Saturday, January 28, 2012

Farewell To Two TV Actors

TV is an ephemeral business. Look at the experiences of two TV actors who enjoyed great fame on TV only to vanish for long stretches of time: James Farentino and Robert Hegyes.
Farentino passed last week aged 73 after decades of weaving in and out of such TV series as The Bold Ones, Cool Millions and Dynasty which is where I met and interviewed him.
And then there's the equally strange case of Robert Hegyes who also died this week of cardiac arrest at 60 --he was one of the original sweat hogs on Welcome Back Kotter which is where I first met him.
Farentino first stepped on the Broadway stage in 1961 as one of the beach boys trying to molest Bette Davis in the Tennessee Williams play The Night Of The Iguana.
In 1966 he copped a Golden Globe as most promising male actor in the hit film comedy The Pad And How To Use It.
Along the way came four wives including actresses Elizabeth Ashley and Michelle Lee.
I had lunch with Farentino on the set of Dynasty in July 1981.

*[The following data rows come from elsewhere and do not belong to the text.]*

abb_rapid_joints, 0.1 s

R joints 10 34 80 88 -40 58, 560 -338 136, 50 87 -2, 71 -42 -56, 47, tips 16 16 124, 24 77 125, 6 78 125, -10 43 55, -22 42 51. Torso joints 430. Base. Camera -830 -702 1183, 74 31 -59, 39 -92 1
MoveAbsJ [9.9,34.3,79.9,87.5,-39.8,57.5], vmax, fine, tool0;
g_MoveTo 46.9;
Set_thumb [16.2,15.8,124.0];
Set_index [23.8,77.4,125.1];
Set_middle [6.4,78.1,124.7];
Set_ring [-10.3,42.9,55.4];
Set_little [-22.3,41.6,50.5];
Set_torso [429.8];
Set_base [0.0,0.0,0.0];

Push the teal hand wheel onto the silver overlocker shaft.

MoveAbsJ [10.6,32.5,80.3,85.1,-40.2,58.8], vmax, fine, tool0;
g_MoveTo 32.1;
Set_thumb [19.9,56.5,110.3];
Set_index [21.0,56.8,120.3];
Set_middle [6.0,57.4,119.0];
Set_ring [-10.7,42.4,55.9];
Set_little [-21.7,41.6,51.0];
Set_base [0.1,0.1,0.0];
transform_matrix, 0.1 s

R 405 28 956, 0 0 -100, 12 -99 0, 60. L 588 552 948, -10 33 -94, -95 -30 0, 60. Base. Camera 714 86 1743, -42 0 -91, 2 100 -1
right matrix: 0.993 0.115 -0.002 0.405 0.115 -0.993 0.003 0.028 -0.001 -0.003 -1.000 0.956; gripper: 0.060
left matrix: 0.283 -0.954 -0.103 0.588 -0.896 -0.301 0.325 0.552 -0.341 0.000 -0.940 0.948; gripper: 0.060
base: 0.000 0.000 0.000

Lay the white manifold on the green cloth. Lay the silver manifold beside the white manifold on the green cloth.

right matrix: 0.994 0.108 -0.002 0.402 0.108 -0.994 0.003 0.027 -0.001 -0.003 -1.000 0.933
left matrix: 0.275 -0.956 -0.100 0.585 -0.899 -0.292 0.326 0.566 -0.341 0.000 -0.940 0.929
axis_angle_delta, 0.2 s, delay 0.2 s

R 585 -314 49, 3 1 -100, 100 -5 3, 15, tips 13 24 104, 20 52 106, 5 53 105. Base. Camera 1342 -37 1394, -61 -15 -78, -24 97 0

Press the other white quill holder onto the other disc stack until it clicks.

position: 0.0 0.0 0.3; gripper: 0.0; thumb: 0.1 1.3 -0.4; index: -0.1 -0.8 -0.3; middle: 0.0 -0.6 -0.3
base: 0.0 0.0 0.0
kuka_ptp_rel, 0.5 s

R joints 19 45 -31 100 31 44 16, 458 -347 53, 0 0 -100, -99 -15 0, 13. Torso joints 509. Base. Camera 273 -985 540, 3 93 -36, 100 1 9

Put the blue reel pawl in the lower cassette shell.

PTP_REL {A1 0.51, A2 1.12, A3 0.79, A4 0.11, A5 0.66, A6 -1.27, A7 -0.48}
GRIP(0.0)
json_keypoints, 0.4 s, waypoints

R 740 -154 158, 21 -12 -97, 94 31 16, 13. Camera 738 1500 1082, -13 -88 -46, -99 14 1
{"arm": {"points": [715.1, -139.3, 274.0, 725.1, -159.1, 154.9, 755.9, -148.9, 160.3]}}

The series debuted in January 1981 and ratings sank like a stone. It was intended as producer Aaron Spelling's retort to Dynasty but the casting was off and the ploys lacked tension.
ABC wanted to cancel it but creators Esther Shapiro and Spelling argued rejigging the cast might save the show so Farentino and Joan Collins were brought on in the first full season that debuted in September 1981.
Collin's vixen Alexis saved the show but Farentino seemed lost and only last 20 episodes.
He continued his TV career in such series as Blue Thunder (1984), the miniseries Sins (1986), the sitcom Mary (1985-86) opposite Mary Tyler Moore and the series Julie (1993) and Melrose Place (1998).
I was on the set of the series Welcome Back Kotter (1975-79) before it went to air with other visiting TV critics.
The original pilot shown to press presented Hegyes as the lead sweathog Juan Epstein but I was one of the scribes who said wait a minute it's gong to be the other guy.
That "other guy" turned out to be unknown John Travolta as Vinnie and he's soared ever since.
To my intense surprise I met Hegyes again years later on the set of Cagney And Lacey. It was 1988 and he was playing the recurring part of Detective Manny Esposito.
In later years he guest starred on such series as Diagnosis Murder and Murder Scorpion and even taught drama at Venice High School for several years.
He told me how toxic TV fame can be and only wanted to continue developing as a character actor.
Farentino blamed the bad publicity he received for allegedly stalking girl friend Tina Sinatra that led to his being less than in demand in later years.
Both were gifted actors who discovered on TV there are few if any second acts.
It's the nature of the business as TV series constantly crave new faces over tried talents.